Rhea Myers

Using The Palette

palette-chooser

The “Democratic Palette” contract provides 12 colours to use. What happens if griefers set the palette to 12 colours that are almost exactly the same? What happens if you need colours with more or less contrast or hue difference? What if you need more or fewer colours? The only guarantee about them is that they will all be different by at least one point.

To fetch the current palette:

  var withPalette = function (callback) {
  var democratic_palette = Democratic_palette.deployed();
  var requests = [];
  for (var i = 0; i < 12; i++) { requests.push(democratic_palette.palette(i) .then(function(colour) { return {index: i, colour: colour}; }); } Promise.all(requests).then(colours => {
      var palette = [];
      colours.foreach(function(colour) {
        palette[colour.index] = colour.colour;
      });
      callback(palette);
    });
  }
};

We can then get from one to twelve colours simply by truncating the array, e.g.:

var my_3_colours = palette.slice(0, 3);

Or we can get the bluest colour using a simple comparison:

  return a.blue - b.blue;
})[0];

Or we can take the average of the colours, which will probably represent the triumph of statistics over aesthetics.

More complex orderings and comparisons can be achieved using a colour library that allows us to work in HSV space. In particular we can use a version of the algorithm that Harold Cohen used for one version of his program AARON’s colouring system (see figure 15 here), effectively ordering the colours in the palette by brightness then distributing them evenly across a brightness range sufficient to ensure that each is distinct from its neighbours.
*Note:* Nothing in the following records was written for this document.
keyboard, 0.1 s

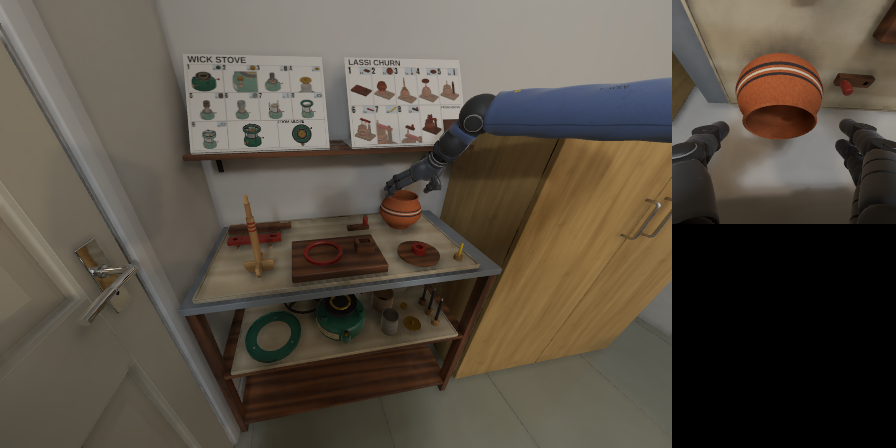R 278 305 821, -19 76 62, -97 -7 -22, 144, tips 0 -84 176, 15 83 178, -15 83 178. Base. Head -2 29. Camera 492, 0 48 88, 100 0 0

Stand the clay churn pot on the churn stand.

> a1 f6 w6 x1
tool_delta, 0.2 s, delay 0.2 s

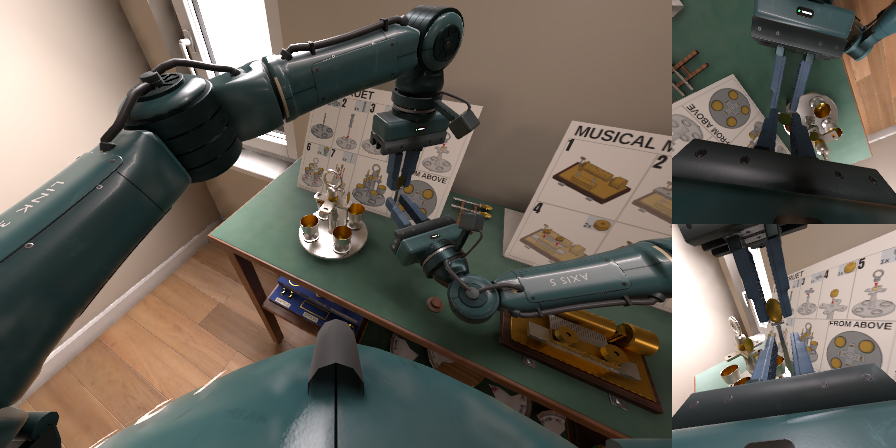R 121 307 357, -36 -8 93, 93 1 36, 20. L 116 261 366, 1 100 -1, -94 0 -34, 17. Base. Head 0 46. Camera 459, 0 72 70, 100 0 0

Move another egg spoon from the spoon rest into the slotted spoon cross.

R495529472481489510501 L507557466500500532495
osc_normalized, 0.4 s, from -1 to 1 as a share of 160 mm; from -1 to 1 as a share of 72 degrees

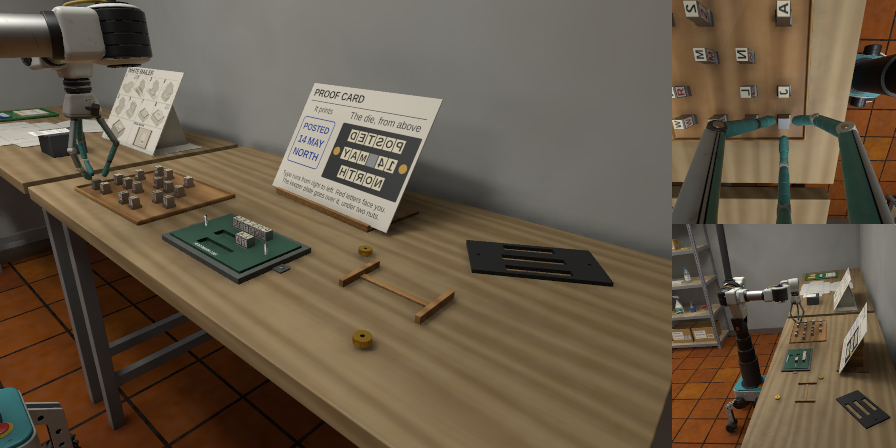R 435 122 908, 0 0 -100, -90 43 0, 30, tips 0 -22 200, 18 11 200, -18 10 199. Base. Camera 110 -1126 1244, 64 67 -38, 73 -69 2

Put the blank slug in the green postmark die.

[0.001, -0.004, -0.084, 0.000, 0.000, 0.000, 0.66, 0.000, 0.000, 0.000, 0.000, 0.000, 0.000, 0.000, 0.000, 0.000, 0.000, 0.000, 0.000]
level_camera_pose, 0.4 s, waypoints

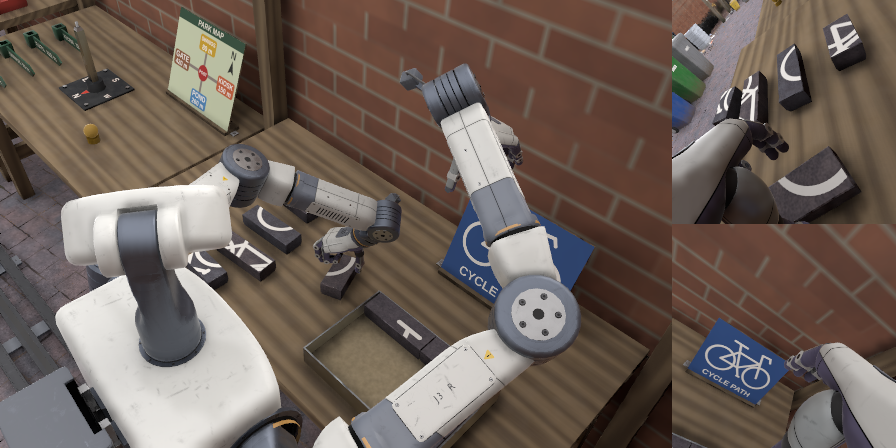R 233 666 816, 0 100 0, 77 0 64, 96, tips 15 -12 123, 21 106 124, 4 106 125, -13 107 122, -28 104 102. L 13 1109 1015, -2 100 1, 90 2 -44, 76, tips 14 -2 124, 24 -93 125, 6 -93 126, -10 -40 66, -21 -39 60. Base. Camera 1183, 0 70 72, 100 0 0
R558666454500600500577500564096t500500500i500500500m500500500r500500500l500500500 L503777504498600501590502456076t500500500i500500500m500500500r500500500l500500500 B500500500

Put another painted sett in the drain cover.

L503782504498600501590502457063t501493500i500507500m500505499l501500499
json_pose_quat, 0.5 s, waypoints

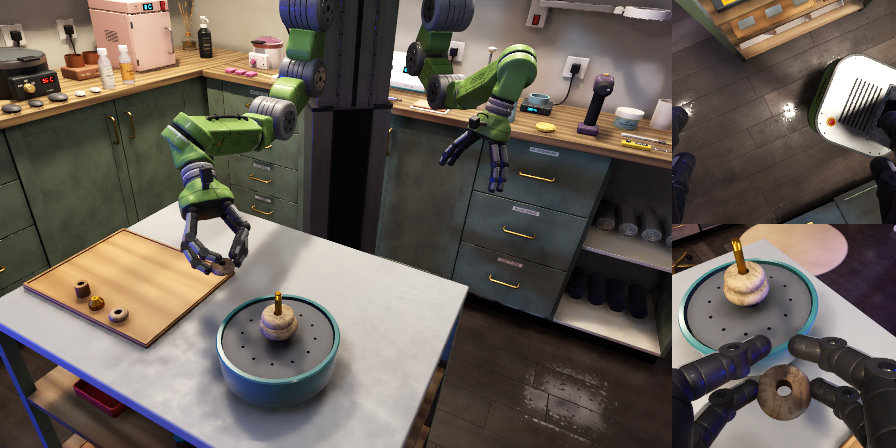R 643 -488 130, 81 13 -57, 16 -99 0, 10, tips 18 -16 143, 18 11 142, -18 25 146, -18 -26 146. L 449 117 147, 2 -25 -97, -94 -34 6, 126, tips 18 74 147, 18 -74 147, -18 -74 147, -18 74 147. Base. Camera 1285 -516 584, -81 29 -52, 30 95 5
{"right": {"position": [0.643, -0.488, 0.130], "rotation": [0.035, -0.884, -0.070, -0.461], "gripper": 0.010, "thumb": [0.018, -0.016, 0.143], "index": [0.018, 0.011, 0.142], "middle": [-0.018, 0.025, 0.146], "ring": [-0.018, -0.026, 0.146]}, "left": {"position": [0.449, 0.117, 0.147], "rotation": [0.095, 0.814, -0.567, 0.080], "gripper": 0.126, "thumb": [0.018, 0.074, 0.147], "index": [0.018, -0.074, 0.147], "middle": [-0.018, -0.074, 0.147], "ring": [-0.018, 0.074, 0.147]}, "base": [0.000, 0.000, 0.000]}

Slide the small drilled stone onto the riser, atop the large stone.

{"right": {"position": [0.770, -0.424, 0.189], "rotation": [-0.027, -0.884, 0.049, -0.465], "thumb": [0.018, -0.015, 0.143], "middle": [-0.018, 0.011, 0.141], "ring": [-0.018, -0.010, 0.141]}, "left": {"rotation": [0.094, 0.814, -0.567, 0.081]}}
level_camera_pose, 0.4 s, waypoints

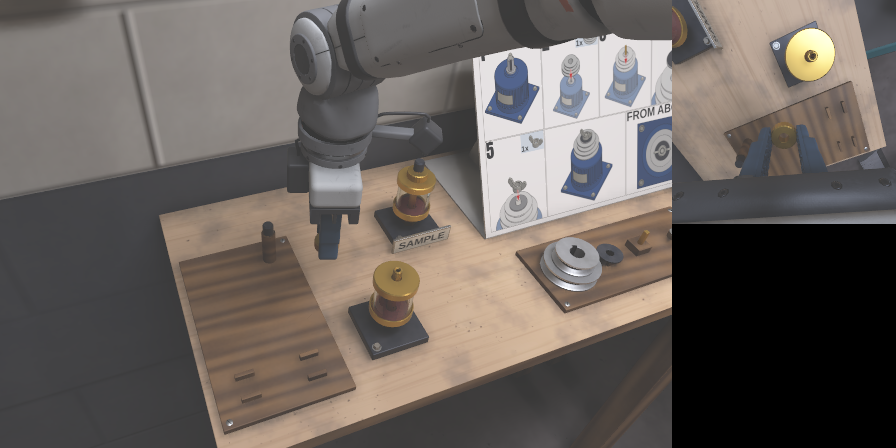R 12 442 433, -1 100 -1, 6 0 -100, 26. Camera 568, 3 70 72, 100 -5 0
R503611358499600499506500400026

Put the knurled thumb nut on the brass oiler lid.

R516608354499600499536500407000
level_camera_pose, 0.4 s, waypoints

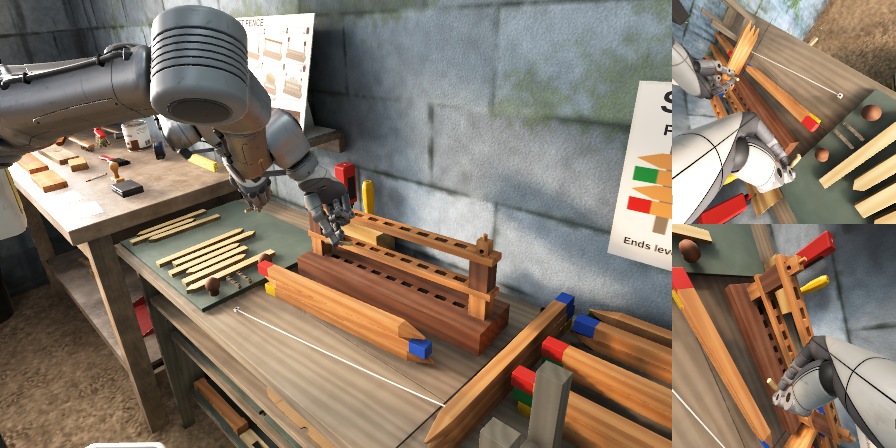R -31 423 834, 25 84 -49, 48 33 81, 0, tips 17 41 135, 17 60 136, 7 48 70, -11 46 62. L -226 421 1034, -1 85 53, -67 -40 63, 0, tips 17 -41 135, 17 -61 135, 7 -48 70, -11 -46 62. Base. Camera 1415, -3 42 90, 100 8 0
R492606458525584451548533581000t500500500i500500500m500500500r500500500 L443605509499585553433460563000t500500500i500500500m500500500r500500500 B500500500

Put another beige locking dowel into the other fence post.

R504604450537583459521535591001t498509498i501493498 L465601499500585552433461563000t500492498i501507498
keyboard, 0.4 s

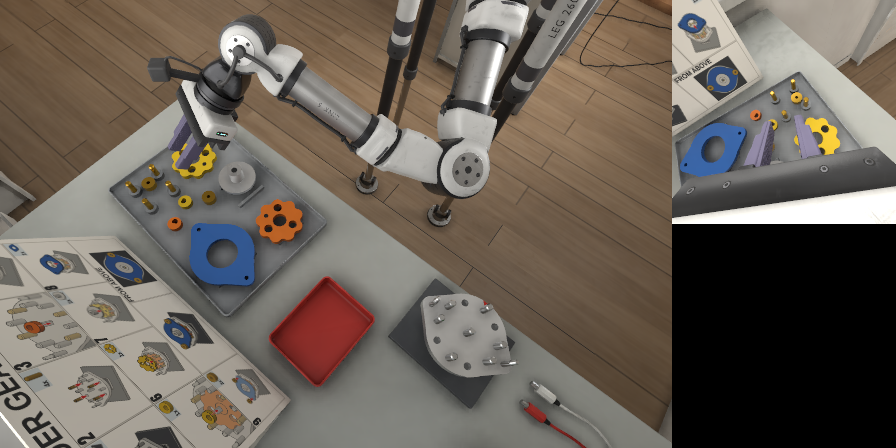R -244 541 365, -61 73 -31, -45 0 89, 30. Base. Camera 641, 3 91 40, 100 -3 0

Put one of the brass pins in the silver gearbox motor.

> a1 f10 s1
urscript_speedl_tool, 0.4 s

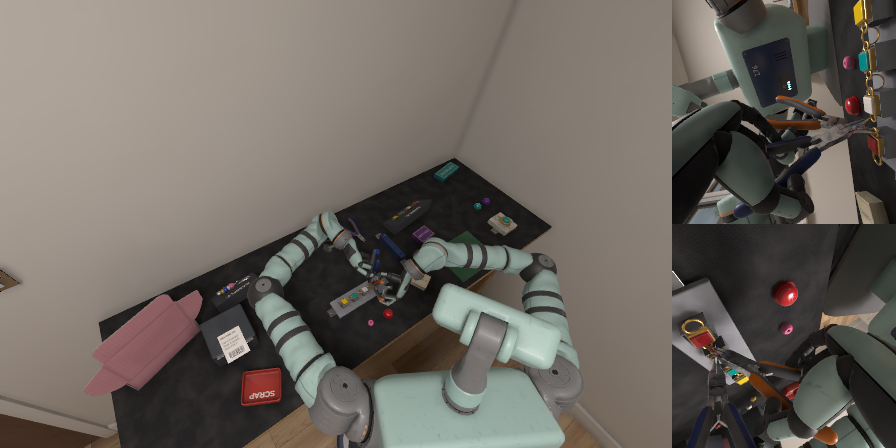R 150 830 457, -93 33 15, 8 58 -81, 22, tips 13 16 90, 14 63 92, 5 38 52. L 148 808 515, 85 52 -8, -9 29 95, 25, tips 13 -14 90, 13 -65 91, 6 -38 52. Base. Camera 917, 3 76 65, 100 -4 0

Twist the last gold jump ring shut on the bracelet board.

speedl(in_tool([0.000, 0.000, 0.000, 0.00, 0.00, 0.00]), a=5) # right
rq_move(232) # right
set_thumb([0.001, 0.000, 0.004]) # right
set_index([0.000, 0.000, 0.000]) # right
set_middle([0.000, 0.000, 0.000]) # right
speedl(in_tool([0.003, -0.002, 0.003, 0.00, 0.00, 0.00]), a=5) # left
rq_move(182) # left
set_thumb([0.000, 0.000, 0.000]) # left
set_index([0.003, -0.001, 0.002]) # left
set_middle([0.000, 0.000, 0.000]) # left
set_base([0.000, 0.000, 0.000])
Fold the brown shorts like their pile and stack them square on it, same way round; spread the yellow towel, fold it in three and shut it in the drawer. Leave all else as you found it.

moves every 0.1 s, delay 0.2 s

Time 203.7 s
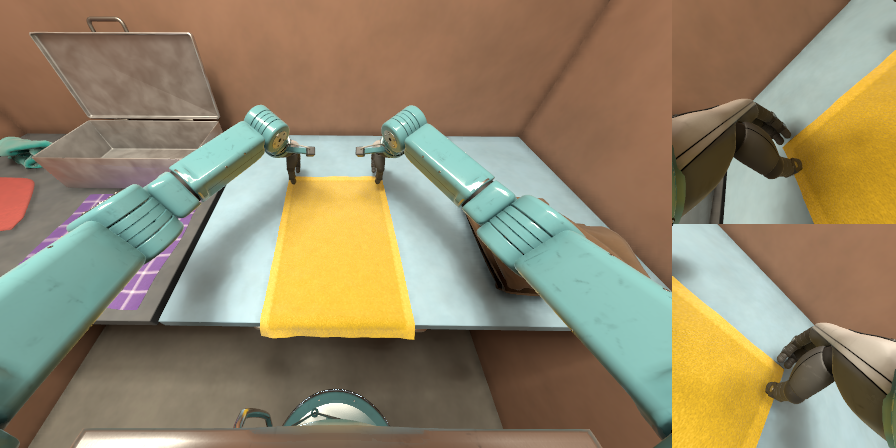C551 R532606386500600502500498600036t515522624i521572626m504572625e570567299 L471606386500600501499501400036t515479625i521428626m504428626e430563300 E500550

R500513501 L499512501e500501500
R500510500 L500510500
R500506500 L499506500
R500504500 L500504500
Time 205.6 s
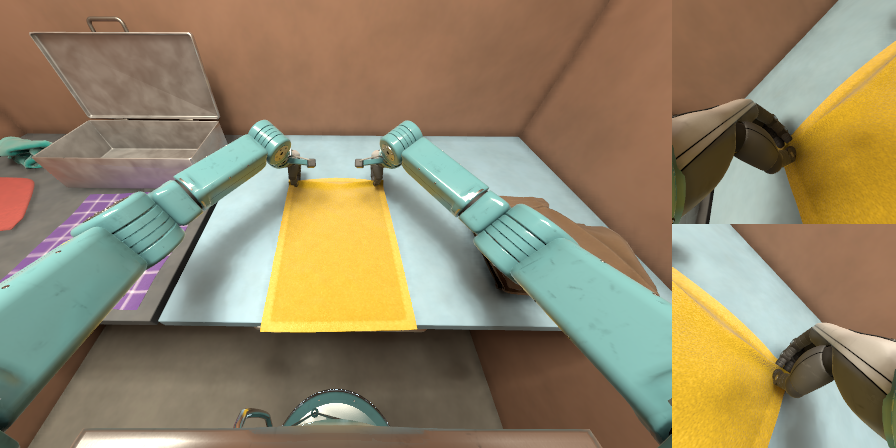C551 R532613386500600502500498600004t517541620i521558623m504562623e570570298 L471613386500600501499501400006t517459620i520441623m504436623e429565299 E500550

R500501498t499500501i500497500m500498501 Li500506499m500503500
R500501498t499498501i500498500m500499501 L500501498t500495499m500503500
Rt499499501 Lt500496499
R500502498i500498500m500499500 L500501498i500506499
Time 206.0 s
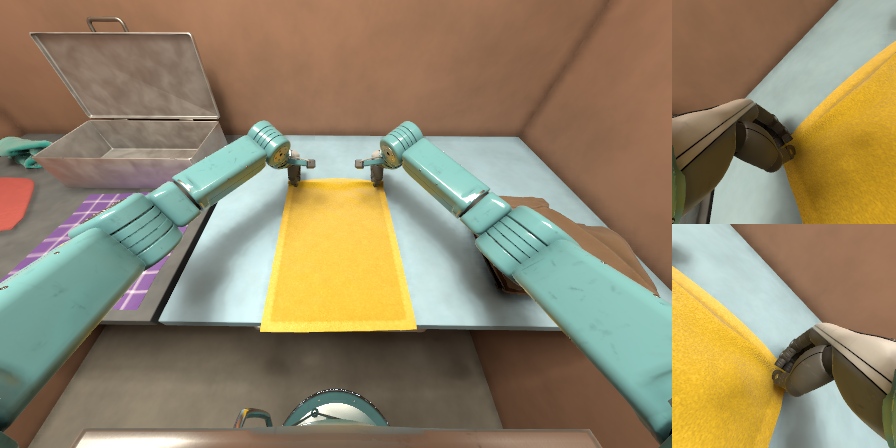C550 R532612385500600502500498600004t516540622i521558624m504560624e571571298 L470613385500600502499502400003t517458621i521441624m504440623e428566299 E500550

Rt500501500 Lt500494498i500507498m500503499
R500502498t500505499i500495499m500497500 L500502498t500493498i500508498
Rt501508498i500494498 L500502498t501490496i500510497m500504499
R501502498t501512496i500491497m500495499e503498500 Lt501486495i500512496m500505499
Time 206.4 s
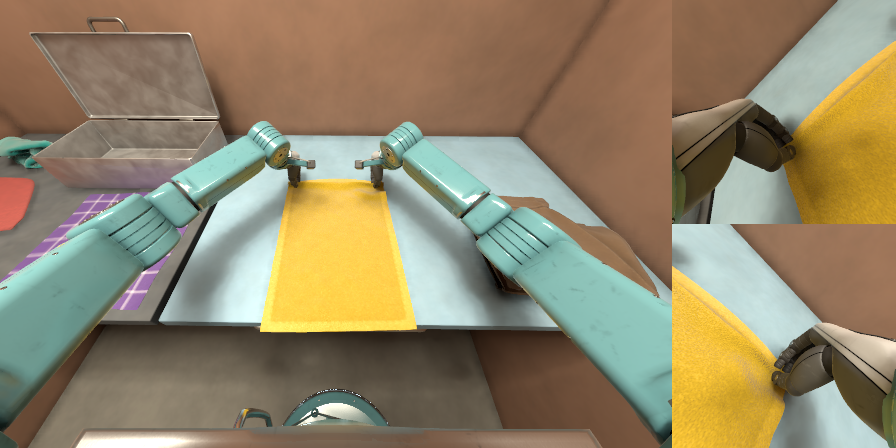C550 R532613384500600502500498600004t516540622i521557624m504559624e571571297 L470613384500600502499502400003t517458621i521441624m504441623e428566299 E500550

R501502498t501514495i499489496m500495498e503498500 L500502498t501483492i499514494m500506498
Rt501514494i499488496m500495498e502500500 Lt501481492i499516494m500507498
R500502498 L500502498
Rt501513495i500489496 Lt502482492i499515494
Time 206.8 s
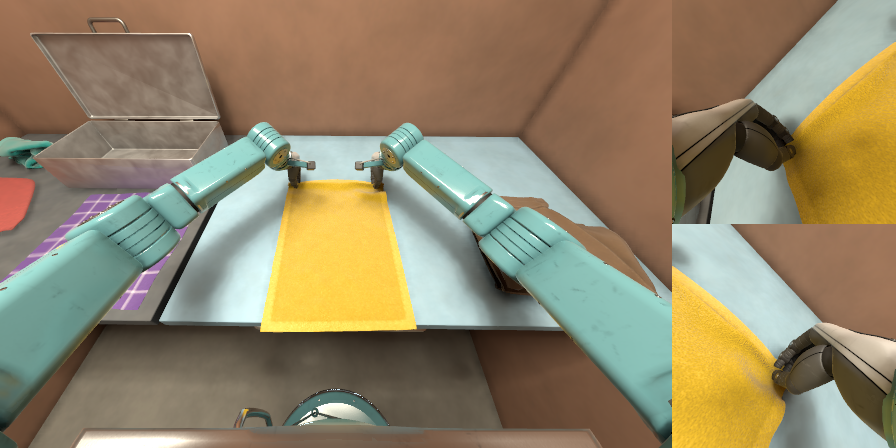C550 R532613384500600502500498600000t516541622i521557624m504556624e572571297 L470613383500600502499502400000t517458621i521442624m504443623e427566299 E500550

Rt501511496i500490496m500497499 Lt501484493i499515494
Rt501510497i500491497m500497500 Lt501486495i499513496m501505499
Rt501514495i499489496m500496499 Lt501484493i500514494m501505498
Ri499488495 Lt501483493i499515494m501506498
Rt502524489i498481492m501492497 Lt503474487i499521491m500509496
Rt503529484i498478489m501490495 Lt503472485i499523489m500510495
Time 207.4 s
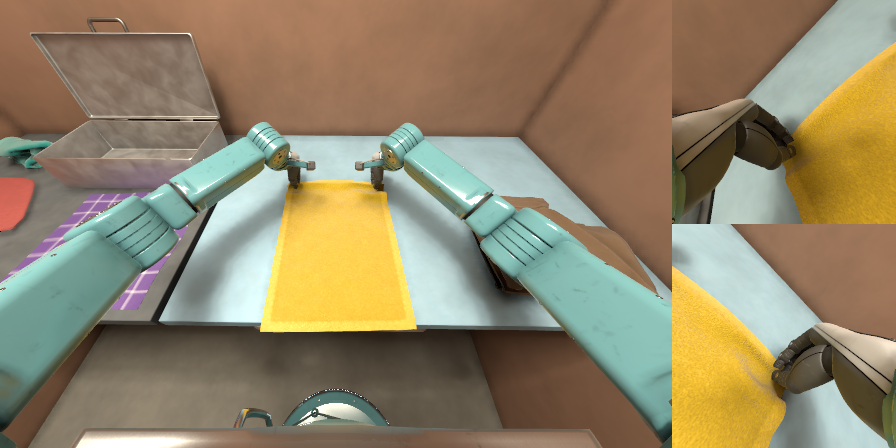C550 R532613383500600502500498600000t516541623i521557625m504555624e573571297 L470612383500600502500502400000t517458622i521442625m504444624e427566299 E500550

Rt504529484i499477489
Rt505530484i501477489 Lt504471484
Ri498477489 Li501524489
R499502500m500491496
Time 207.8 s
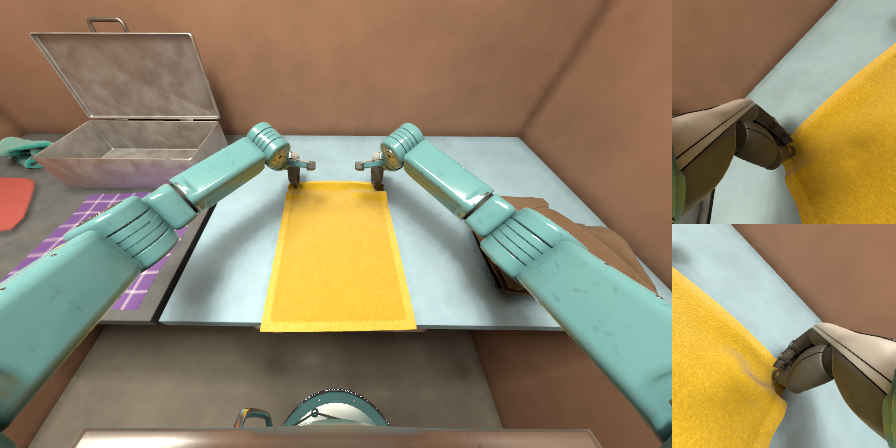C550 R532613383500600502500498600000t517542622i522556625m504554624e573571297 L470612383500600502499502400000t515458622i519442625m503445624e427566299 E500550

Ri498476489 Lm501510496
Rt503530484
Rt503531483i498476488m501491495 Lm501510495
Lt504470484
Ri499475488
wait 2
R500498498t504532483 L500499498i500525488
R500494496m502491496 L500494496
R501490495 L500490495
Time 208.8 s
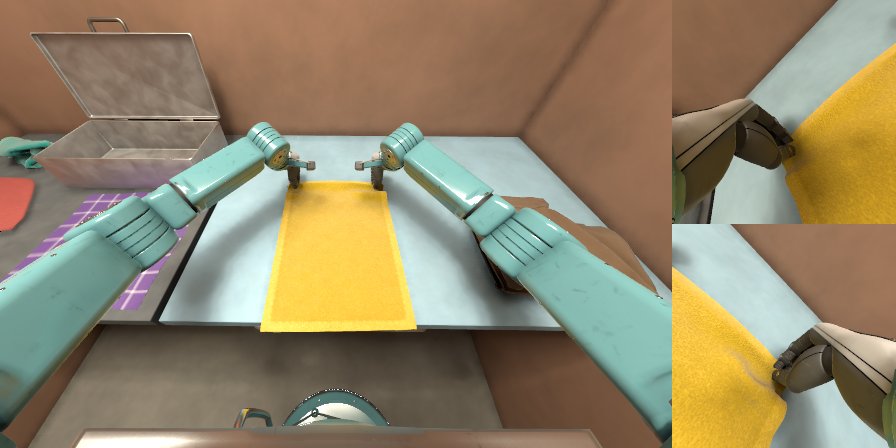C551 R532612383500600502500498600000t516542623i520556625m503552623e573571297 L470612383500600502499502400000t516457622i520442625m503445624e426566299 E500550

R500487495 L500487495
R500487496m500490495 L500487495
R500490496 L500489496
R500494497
What about more colours, or more structured relationships between colours where we are concerned that those relationships may not be present in the colours voted for within the palette? In the first case we can interpolate between existing colours, producing colours in-between those in the palette. Or in both cases we can use colour theory to produce related colours: complements, split-complements, tints and tones, etc. There are libraries to do this in Javascript, for example color-scheme-js will produce entire colour schemes from individual colours.

“Democratic Palette” is intended to provide the equivalent of an aesthetic or colour symbology backed by Blockchain democracy rather than any other ideology or iconography, so it is intended to be easy and significant to us it as-is. But it’s also possible to maintain a direct relationship to the palette while using colours that are not themselves present within it.